Response: While the threat of Russia disrupting the fiber optic cables is significant and should be addressed, it is important to avoid an overreaction that could play into the Kremlin’s political objectives. Overreacting, with either resources or rhetoric, could simply enhance Russia’s prominence on the global stage.

 

Cipher Brief experts recommend that the U.S. step up joint military exercises and operations within NATO and with Pacific allies such as Japan and Australia to protect this critical shared infrastructure as well as to signal to Russia their resolve to do so. For NATO’s part, alliance defense ministers in November approved the re-establishment of a NATO North Atlantic command embedded in the U.S. Fleet Forces Command, to bolster the alliance’s coordination in the event kinetic conflict breaks out with Russia. At the same time, they approved plans to improve their monitoring of Russia’s submarines in the Atlantic.


Constant physical monitoring of the stretches of undersea cables is likely an inefficient use of limited resources. But increasing monitoring via technology could better track movements of Russian submarines throughout the North Atlantic, the Pacific, and the Mediterranean, Baltic and Black Seas. That includes advanced sonar-equipped surveillance planes such as the P-8A Poseidon, as well as semi-autonomous sub-maritime and surface drones that are capable of longer-term deployments, such as the Sea Hunter.


Perhaps most important is building resiliency into the internet’s physical backbone by creating redundant cables waiting to take over should a significant disruption occur. Doing so could be the difference between entering into a hot war with a nuclear adversary with eyes open or in relative darkness.

Admiral Jonathan Greenert, former Chief of U.S. Naval Operations

 

“We, the U.S. and NATO, endeavor to employ autonomous undersea systems, including unmanned underwater vehicles. You would want to have acoustic systems aboard and a reliable propulsion system, and you would need a very reliable navigation system so that the autonomous vessel goes where you want it to go, and, more importantly, doesn’t go where you don’t want it to go. That could be effective to track what you are looking for. And then the hard part is to get it to do it for a long-enough period of time and be able to communicate the data back real time. If I send something out for a month and it comes back with a bunch a recordings, it is not likely tactically useful.”

 

Anticipation: Russia is likely to continue sub activity near fiber optic cables, to learn how best to tap the communications for intelligence, and to  signal to both the U.S. and NATO that Russia can disrupt their communications in case of a military faceoff. It’s a win-win situation for Russian President Vladimir Putin, who gains prestige at home ahead of March presidential elections by publicly defying the U.S. and its allies by continuing such patrols – as well as signaling to his foes that he will extract a high price for any confrontation.

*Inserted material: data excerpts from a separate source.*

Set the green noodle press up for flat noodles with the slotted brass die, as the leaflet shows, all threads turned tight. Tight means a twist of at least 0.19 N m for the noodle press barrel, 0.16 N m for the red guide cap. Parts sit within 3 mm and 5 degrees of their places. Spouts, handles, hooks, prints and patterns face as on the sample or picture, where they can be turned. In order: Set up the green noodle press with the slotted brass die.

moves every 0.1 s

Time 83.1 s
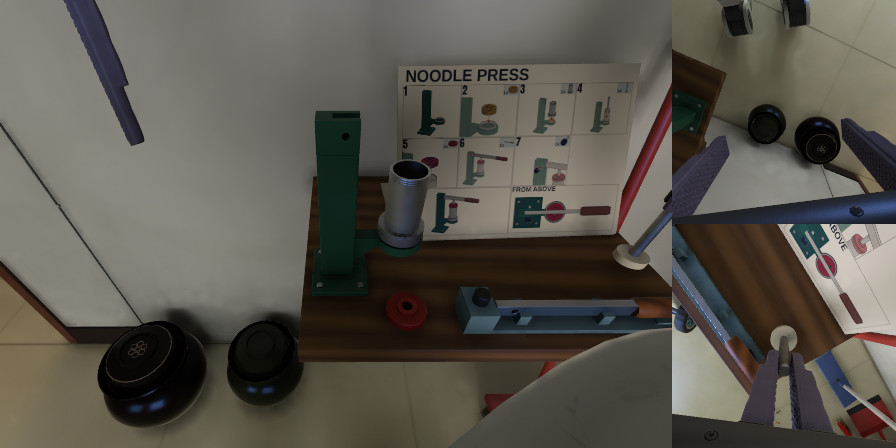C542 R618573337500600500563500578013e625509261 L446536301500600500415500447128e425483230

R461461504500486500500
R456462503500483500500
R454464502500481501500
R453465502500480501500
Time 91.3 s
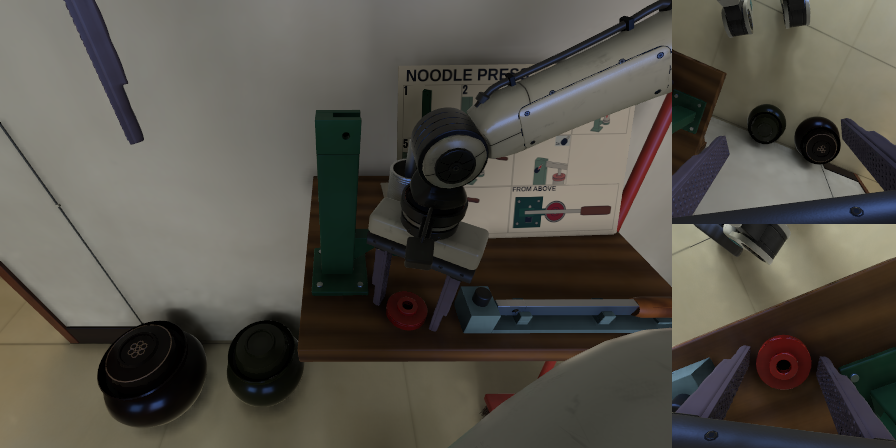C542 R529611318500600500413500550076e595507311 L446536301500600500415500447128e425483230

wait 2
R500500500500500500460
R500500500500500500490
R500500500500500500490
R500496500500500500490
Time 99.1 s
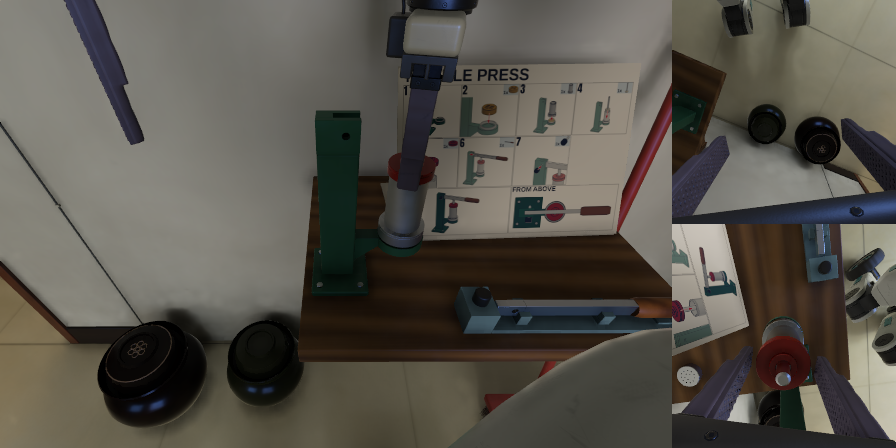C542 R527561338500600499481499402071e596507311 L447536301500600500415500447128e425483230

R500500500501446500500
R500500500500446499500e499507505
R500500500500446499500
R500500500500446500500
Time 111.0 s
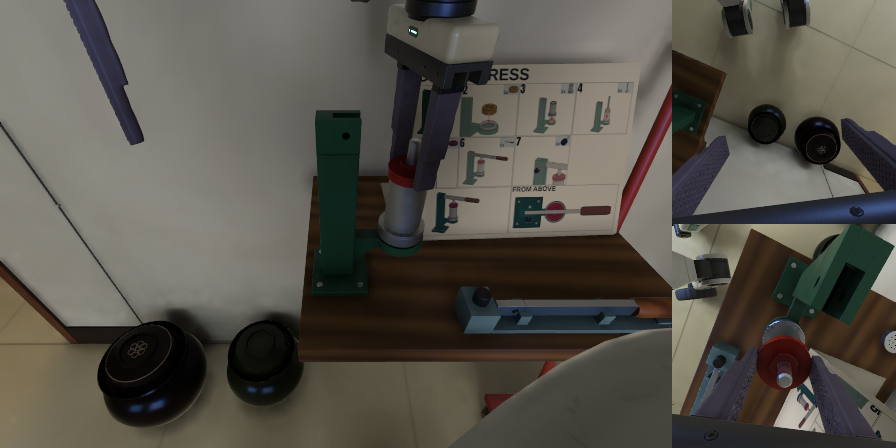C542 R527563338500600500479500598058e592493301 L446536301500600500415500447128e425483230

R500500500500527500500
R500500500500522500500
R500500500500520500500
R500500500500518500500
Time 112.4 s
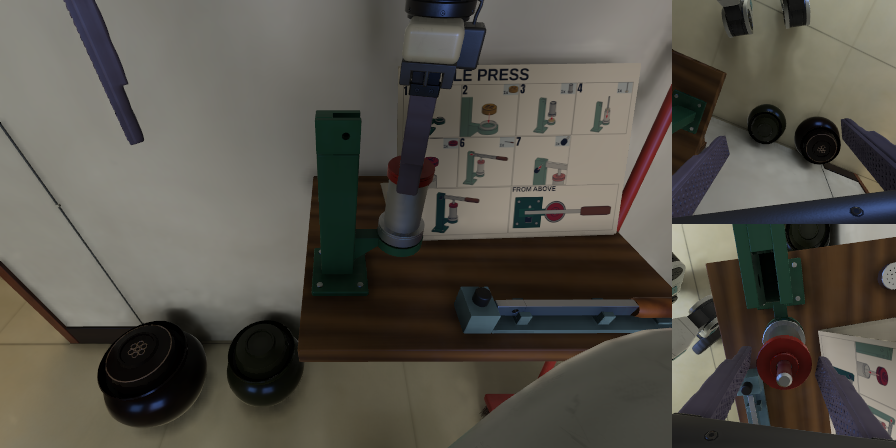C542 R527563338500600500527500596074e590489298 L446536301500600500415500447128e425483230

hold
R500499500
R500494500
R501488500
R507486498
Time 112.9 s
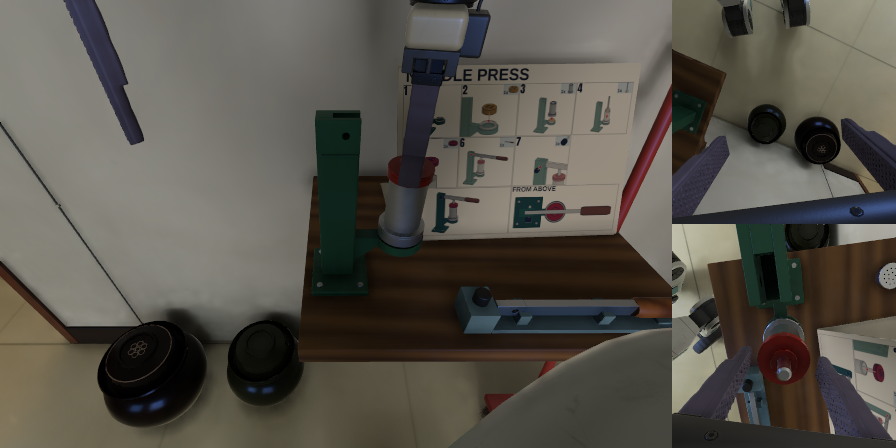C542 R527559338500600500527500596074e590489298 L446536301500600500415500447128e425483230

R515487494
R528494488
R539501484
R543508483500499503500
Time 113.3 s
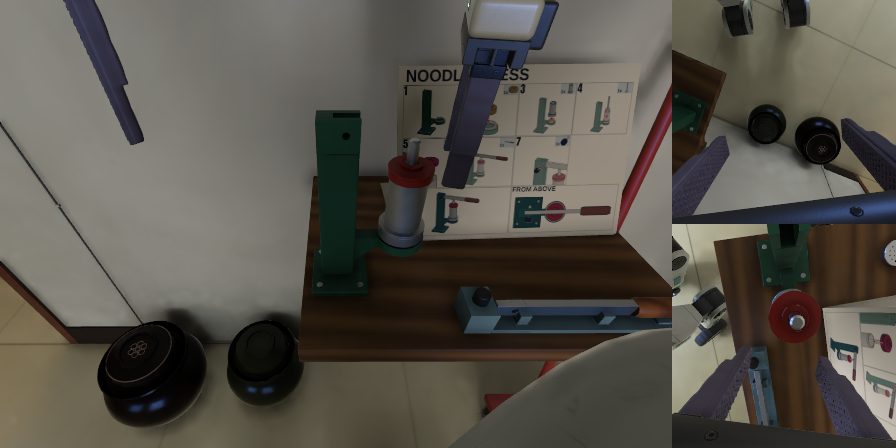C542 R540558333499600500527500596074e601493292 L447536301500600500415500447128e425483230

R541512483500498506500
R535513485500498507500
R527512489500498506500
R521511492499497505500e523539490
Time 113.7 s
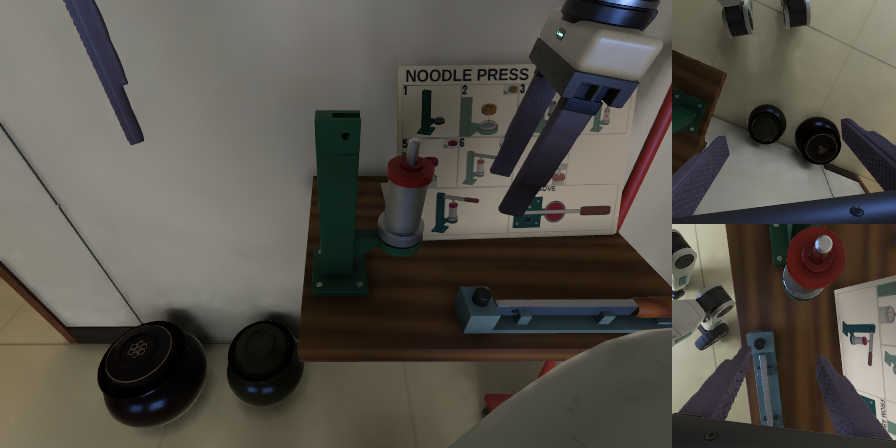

 Kenneth Geers, Ambassador at the NATO Cooperative Cyber Defence Centre of Excellence 

 

“Advanced espionage, which might be the first thing that people think about with a submarine floating near undersea cables, is certainly on the table. But all warfare is based on deception. There is an implicit threat that they could sever these cables in the event that we push Putin too far. Putin is looking at the March elections in Russia, so from the Kremlin’s perspective, they are very paranoid, and they are very busy massaging the news and trying to look tough. Anything like this helps him to win domestically.”

 

Levi Maxey is a cyber and technology analyst at The Cipher Brief.